Estaba aturdido y le acariciaba una mano de forma mecánica.
—¿Cómo, cielo?
—me oí preguntar.
—Tiene un ojo en
la nuca.
—Cielo… —La
miré con, reconozcámoslo, miedo. Una mente desatada puede
extraviarse mucho.
Cerró los ojos,
entrelazó las manos tras apartar la que yo le sostenía y apretó
los labios. Vi que se le escapaba una lágrima del ojo izquierdo y le
rodaba por la mejilla. Estaba pálida.
—Lo he visto —dijo
en voz baja—. Que Dios se apiade de mí, le he visto el ojo.
No sé por qué
seguí con el asunto. Para torturarme, supongo. Estaba deseando
olvidarlo todo, fingir que no había sucedido.
—¿Por qué no lo
hemos visto hasta ahora, Ruth? —le pregunté—. Le hemos visto la
nuca muchas veces.
—¿De verdad? ¿De
verdad?
—Mi amor, alguien
tiene que habérsela visto. ¿Es que crees que nunca ha tenido a
nadie detrás?
—El pelo se le
había apartado, Rick.
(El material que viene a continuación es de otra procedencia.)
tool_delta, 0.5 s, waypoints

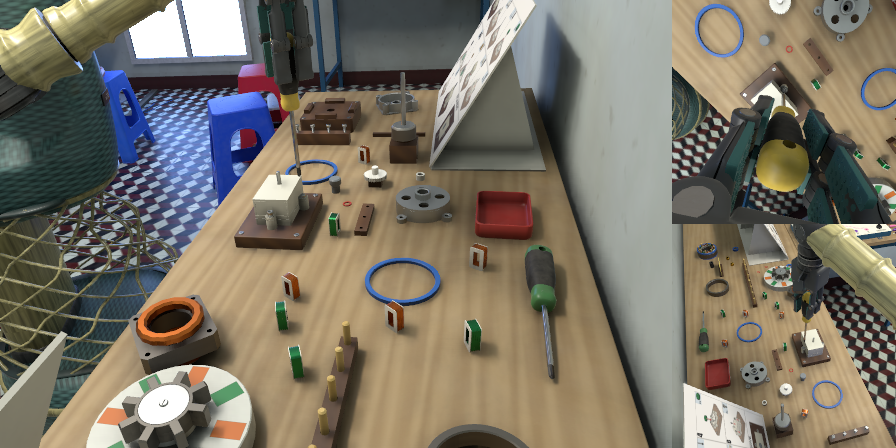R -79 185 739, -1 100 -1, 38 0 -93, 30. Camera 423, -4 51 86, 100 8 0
Y antes de salir corriendo vi que el pelo
volvía a su sitio y se lo tapaba.
Me quedé sentado en
silencio.
«¿Qué más puedo
decir? ¿Qué se le puede decir a una esposa que habla así? ¿Que
está chiflada? ¿Que está loca? ¿Recurrir al viejo y manido “Has
estado trabajando mucho”? Tampoco ha trabajado tanto. O tal vez sí
que ha trabajado mucho. Con la imaginación».
—¿Vas a bajar
conmigo esta noche? —me preguntó.
—De acuerdo —le
respondí en voz baja—. De acuerdo, mi amor. Y ahora, ¿por qué no
te acuestas un rato?
—Estoy bien.
—Mi amor,
acuéstate un rato —insistí con firmeza—. Iré contigo esta
noche, pero ahora quiero que te acuestes.
Se levantó y se fue
al dormitorio. Oí el chirrido de los muelles del colchón cuando se
sentó en la cama; después subió las piernas y apoyó la cabeza en
la almohada.
Fui un poco después
para taparla con una colcha. Estaba mirando el techo. No le dije
nada. No creo que quisiera hablar conmigo.
—¿Qué hago? —le
pregunté a Phil.
Ruth estaba dormida.
Yo había salido al pasillo a hurtadillas.
—Puede que viera
esos motores —me dijo él—. ¿Es posible?
—Sí, claro
—repuse—. Pero también sabes que es posible que lo que pase sea
otra cosa.
—Mira, deberías
bajar a ver al conserje. Deberías…
—No —respondí—.
No podemos hacer nada.
—¿Vas a bajar al
sótano con ella?
—Si insiste, sí.
Si no, no.
—Mira, cuando
vayáis, venid a buscarnos.
—No me digas que
estás contagiándote —dije, observándolo con curiosidad.
Me miró de un modo
raro y se le movió la nuez.
—No… No se lo
digas a nadie. —Miró a su alrededor antes de continuar—. Marge
me ha dicho lo mismo: que el conserje tiene tres ojos.
Bajé a comprar
helado después de cenar. Johnson paseaba por allí.
—Le hacen trabajar
demasiado —le comenté cuando se puso a andar a mi lado.
—Se esperan
follones con las bandas —me dijo.
—Nunca he visto
ninguna banda por aquí —repliqué, distraído.
—Pues las hay.
—Ah.
—¿Cómo está su
mujer?
—Bien —mentí.
—¿Sigue creyendo
que el bloque de pisos es una tapadera? —Soltó una carcajada. Yo
tragué saliva.
—No. Creo se lo he
quitado de la cabeza. Me parece que me ha estado tomando el pelo
desde el principio.
Johnson asintió y
se separó de mí en la esquina. Inexplicablemente, las manos me
temblaron todo el camino de vuelta a casa. Y no dejé de echar
miradas de reojo hacia atrás.
—Ya es la hora
—dijo Ruth.
Protesté y me di
media vuelta. Ella me dio un codazo. Me desperté atontado y miré la
hora. Los números luminosos me indicaron que eran casi las cuatro de
la mañana.
—¿De verdad
quieres ir ahora? —le pregunté, demasiado adormilado para tener
tacto.
Hubo un momento de
silencio. Eso me despertó.
—Yo voy a bajar
—musitó Ruth.
Me senté en la
cama. La miré en la penumbra y el corazón empezó a latirme un
poquito más deprisa de la cuenta. Tenía la boca y la garganta
secas.
—Vale —dije—.
Espera a que me vista.
Ella ya estaba
vestida. La oí hacer café en la cocina mientras me ponía la ropa.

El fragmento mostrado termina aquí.